« Effectivement, on voit une frénation de l'augmentation [du nombre de malades hospitalisés]. »
(Olivier Véran, photo ci-contre, sur BFM TV, le 7 avril 2020.)
Ce que j'en pense
J'entends d'ici les moquations des mauvaises langues : « C'est avec une certaine gravitude que le ministre de la Santé a répondu, ce matin, aux questions d'un Jean-Jacques Bourdin plus déstabilisateur que jamais. Certes, a-t-il expliqué en substance, d'un ton ferme mais exempt de toute méprisance, on assiste depuis quelques jours à une frénation de l'aggravation de l'épidémie, mais il est encore trop tôt pour parler de déconfination, pardon de déconfinement. » Eh bien, renseignements pris, les esprits railleurs en seront pour leurs frais. Car, aussi surprenant que cela puisse paraître, ledit frénation (1) est bel et bien attesté dans notre lexique !

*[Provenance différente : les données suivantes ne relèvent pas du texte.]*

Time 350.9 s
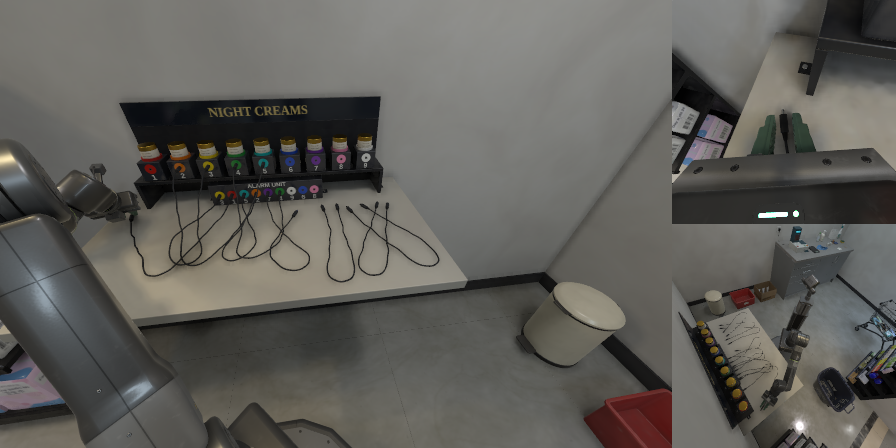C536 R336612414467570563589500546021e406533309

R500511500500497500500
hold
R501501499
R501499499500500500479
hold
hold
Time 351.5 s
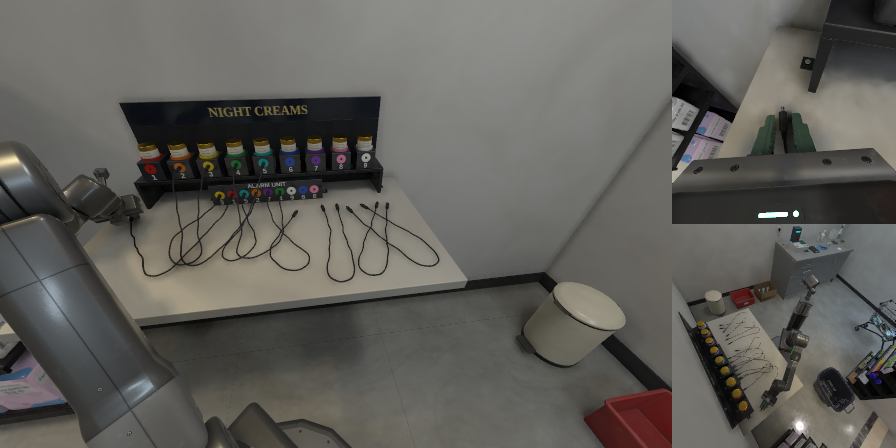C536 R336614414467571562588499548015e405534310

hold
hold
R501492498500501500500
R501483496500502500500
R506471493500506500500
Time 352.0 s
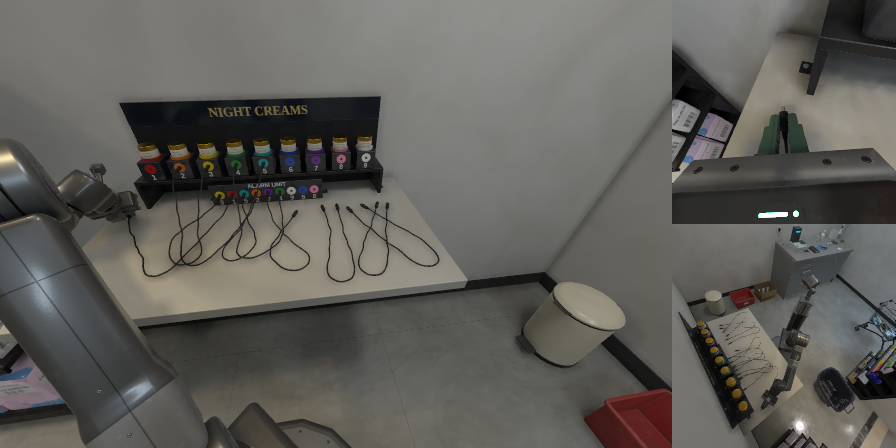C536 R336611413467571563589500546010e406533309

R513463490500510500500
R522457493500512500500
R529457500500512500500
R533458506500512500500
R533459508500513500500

À en croire les spécialistes de la langue que sont le TLFi, le Grand Robert et le Grand Larousse, le mot ressortit à la médecine − cela explique sans doute pourquoi on le trouve dans la bouche du ministre-neurologue Véran − et désigne l'action de ralentir une sécrétion de l'organisme : « On a vu se développer les vrais accidents épileptiformes [...] avec frénation incomplète » (Albert Charrin, 1897), « La notion de frénation a pris une grande importance dans la thérapeutique hormonale de ces dernières années » (André Galli et Robert Leluc, 1961). Aucun rapport avec l'affaire qui nous occupe, pensez-vous ? Voire. Car frénation se rencontre à l'occasion (dans le domaine de la psychologie, notamment) avec le sens général hérité du bas-latin frenatio « action de modérer » (2) : « Quelles que soient les causes secondes qui jouent le rôle de frein, cette frénation [de la natalité] est très certaine » (Marcel Réja, 1902), « Un défaut de frénation verbale » (Henri Wallon, 1912), « Sans la frénation (mettre un frein) de son instinct de propriété, tout être humain serait un voleur » (Raymond Genest, 1964). Est-ce à dire que cet emploi se justifie dans la phrase du ministre ? Le doute est permis... J'avoue pour ma part qu'il ne me viendrait pas à l'idée, quoi qu'il en soit, d'user d'un terme aussi didactique dans une émission destinée au grand public.
De son côté, le directeur de la Santé, Jérôme Salomon, parle plus prosaïquement d'une (lente) « diminution de l'augmentation du nombre de patients admis en réanimation » − sorte d'oxymore que l'on pourrait traduire par « il y a un ralentissement de la dynamique de l'épidémie » (selon Tristan Vey, dans Le Figaro) ou, pour les plus matheux d'entre nous, « la dérivée seconde du nombre de cas cumulés est négative ». Je vous sens perplexe... Un simple freinage ne pouvait-il faire l'affaire ? Après tout, le Dictionnaire de l'Académie mentionne bien un emploi figuré : « Le freinage du développement de l'activité économique. » Et c'est là que les choses se compliquent. Ne lit-on pas dans un bulletin de l'Académie nationale de médecine, paru en 1986 : « Freinage, nom masculin. Action de ralentissement d'une fonction. L'orthographe frénage est incorrecte. Anglais : freination » ? Vous, je ne sais pas, mais moi, devant pareille cacophonation, je crois que je vais aller ronger mon frein ailleurs...
(1) Selon Édouard Pichon, la variante freination − également attestée sous l'influence de la graphie freiner − présente l'inconvénient de combiner un radical authentiquement français avec un suffixe savant (d'origine latine).
(2) Frenatio est lui-même issu de frenatum, supin de frenare (« mettre un mors, brider, modérer, retenir »), à l'origine du verbe freiner.
Ce qu'il conviendrait de dire
On voit un ralentissement de l'augmentation du nombre de malades ou Le nombre de nouveaux cas décroît.